Zu finden sind die Neugründungen vermehrt in den urbanen Zentren. So verzeichnet die Branche in Berlin, Hamburg und in der Region Hessen/Südwest keinen Rückgang bei den Betrieben. "Dort ist zum einen eine hohe Kaufkraft und zum anderen eine genussorientierte Kundschaft, die Essen als wichtigen Teil ihres Lifestyles betrachtet", sagt Schneider. Dabei würden sich die Konzepte der Neugründer vielfach von denen klassischer Bäckereibetriebe unterscheiden, die auf umfangreiche Sortimente setzen und sich als Grundversorger verstehen: "Viele Neugründer setzen zumeist auf kleine aber erfolgsversprechende Nischenmärkte, indem sie beispielsweise gezielt auf Langzeitführung beim Sauerteig oder Bio setzen."

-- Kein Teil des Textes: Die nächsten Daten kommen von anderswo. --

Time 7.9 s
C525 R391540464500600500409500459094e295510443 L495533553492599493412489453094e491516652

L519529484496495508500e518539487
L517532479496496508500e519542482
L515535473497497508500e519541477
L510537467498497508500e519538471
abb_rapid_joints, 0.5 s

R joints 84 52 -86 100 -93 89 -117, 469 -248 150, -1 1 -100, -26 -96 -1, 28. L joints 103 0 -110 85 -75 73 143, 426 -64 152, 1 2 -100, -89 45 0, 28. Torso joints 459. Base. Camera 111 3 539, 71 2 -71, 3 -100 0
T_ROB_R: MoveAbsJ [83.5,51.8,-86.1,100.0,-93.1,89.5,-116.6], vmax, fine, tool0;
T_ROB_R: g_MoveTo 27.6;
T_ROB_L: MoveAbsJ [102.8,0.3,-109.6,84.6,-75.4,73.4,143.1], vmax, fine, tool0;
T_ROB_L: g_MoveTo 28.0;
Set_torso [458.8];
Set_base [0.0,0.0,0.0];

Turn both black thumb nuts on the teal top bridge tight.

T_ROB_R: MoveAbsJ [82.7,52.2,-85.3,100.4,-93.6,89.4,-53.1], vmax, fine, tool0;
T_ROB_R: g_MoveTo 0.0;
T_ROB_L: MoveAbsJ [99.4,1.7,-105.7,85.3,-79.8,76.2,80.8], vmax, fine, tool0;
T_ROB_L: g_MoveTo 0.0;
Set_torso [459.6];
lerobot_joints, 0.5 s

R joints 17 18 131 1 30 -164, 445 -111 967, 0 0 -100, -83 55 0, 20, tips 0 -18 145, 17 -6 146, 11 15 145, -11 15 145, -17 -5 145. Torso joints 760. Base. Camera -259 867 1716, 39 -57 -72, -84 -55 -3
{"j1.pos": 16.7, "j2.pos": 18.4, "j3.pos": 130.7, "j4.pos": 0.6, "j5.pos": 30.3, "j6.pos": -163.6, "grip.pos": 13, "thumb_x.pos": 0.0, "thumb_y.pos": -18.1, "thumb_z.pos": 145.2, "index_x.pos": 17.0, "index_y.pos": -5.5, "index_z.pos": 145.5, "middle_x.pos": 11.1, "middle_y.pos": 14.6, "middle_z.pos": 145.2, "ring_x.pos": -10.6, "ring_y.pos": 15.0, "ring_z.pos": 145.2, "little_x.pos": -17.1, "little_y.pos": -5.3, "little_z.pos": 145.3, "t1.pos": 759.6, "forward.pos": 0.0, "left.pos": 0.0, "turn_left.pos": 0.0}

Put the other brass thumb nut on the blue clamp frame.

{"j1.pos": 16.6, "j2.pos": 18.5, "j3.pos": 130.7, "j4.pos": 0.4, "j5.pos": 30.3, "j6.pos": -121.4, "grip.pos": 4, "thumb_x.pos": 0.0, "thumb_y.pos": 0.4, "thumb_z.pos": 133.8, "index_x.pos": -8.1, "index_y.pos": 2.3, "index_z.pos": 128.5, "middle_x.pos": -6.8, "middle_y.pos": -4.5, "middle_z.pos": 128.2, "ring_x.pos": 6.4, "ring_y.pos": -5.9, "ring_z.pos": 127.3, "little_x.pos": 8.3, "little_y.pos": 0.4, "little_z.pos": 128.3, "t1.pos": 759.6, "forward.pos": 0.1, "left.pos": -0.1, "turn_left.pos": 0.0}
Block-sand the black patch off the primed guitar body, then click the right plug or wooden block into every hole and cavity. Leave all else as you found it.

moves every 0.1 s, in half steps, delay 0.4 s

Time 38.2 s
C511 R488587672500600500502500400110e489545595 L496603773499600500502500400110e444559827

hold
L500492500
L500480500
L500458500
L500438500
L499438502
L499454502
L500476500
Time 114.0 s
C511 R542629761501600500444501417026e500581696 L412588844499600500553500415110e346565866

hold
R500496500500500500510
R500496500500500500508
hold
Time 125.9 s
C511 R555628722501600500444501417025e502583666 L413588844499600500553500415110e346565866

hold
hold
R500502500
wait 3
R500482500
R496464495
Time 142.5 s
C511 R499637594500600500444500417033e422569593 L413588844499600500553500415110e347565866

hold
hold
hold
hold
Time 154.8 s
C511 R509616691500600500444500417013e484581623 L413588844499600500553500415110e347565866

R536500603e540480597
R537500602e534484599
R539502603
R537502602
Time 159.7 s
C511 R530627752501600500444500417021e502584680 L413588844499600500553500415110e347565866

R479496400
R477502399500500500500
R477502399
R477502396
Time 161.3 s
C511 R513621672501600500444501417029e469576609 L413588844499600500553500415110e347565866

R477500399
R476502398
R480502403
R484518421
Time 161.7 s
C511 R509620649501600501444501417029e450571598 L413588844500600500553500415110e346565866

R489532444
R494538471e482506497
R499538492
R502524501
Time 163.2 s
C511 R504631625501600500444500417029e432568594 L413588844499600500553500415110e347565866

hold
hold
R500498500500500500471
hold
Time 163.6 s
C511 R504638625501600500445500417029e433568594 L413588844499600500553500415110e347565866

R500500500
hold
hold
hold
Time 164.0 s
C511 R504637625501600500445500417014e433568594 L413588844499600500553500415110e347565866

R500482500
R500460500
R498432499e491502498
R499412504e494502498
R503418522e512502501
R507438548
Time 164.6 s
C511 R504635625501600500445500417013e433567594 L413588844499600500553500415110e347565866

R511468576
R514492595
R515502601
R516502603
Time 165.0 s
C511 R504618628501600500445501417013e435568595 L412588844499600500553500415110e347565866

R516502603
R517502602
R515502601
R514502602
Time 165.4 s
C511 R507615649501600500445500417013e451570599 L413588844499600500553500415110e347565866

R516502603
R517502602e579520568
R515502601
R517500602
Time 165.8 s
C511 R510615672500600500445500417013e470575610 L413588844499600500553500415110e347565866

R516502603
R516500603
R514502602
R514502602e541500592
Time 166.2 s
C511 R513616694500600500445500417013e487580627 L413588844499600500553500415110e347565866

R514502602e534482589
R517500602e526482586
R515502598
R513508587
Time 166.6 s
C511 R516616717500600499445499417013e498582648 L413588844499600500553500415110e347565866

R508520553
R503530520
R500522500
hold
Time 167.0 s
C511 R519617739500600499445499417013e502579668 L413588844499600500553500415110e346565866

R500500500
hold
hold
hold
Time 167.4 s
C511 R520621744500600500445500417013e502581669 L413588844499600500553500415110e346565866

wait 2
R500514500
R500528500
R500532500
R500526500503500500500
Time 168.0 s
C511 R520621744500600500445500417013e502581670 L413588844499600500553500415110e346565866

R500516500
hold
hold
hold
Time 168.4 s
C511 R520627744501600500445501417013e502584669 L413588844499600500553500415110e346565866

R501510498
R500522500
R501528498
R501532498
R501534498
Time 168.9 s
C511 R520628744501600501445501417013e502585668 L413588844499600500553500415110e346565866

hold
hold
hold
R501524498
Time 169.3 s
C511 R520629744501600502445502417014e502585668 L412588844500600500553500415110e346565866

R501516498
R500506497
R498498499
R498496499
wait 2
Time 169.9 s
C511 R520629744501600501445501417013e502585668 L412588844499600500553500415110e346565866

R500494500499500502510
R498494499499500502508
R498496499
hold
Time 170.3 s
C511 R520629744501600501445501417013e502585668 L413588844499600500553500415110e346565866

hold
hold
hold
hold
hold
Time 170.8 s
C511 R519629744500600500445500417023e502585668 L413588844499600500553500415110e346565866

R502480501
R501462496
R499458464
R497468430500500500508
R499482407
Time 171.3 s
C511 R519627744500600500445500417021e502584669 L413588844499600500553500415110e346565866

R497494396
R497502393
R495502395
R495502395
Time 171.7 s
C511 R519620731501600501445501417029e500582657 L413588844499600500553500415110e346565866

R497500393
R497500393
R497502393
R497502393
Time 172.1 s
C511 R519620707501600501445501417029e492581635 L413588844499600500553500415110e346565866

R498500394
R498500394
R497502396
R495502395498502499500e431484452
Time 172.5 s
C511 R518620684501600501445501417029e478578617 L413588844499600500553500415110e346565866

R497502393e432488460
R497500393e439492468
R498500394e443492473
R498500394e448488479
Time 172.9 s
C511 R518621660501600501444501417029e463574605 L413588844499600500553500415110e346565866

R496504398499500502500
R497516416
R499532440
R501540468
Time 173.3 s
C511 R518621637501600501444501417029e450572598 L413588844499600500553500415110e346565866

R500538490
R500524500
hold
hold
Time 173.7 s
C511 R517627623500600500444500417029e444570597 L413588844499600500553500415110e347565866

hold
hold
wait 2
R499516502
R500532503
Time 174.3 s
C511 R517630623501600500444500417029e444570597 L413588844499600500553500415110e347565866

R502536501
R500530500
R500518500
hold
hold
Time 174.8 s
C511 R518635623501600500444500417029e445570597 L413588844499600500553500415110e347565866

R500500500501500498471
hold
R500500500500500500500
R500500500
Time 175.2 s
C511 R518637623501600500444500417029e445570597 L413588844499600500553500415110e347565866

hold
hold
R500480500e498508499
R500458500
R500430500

Darum gibt es weniger Betriebe im Bäckerhandwerk
Dass die Betriebszahlen insgesamt zurückgehen, spiegelt einen Strukturwandel wieder, den es in vielen Branchen gibt. So geben zwar jedes Jahr deutschlandweit ein paar hundert Betriebsinhaber von Handwerksbäckereien auf. Doch die Ursachen sind nicht alleine im Nachwuchsmangel zu finden, auch wenn dieser natürlich eine Rolle spielt. Aus Sicht des Zentralverbands scheiden vor allem Betriebe aus, die weniger wettbewerbsfähig sind. "Einige finden keinen Nachfolger oder Fachkräfte zur Unterstützung. Das sind oftmals kleine Familienbetriebe. Einige betreiben weniger lukrative Standorte oder haben nicht den Platz oder die Finanzmittel, um in Modernisierung ihres Betriebes zu investieren. Einige Betriebsinhaber verkaufen ihr Geschäft auch an Wettbewerber", zählt Daniel Schneider einige Gründe auf. Der Rückgang bei den Betriebszahlen liegt im Bäckerhandwerk seit Jahren zwischen zwei und drei Prozent – allerdings ohne dass ein Anstieg zu verzeichnen wäre.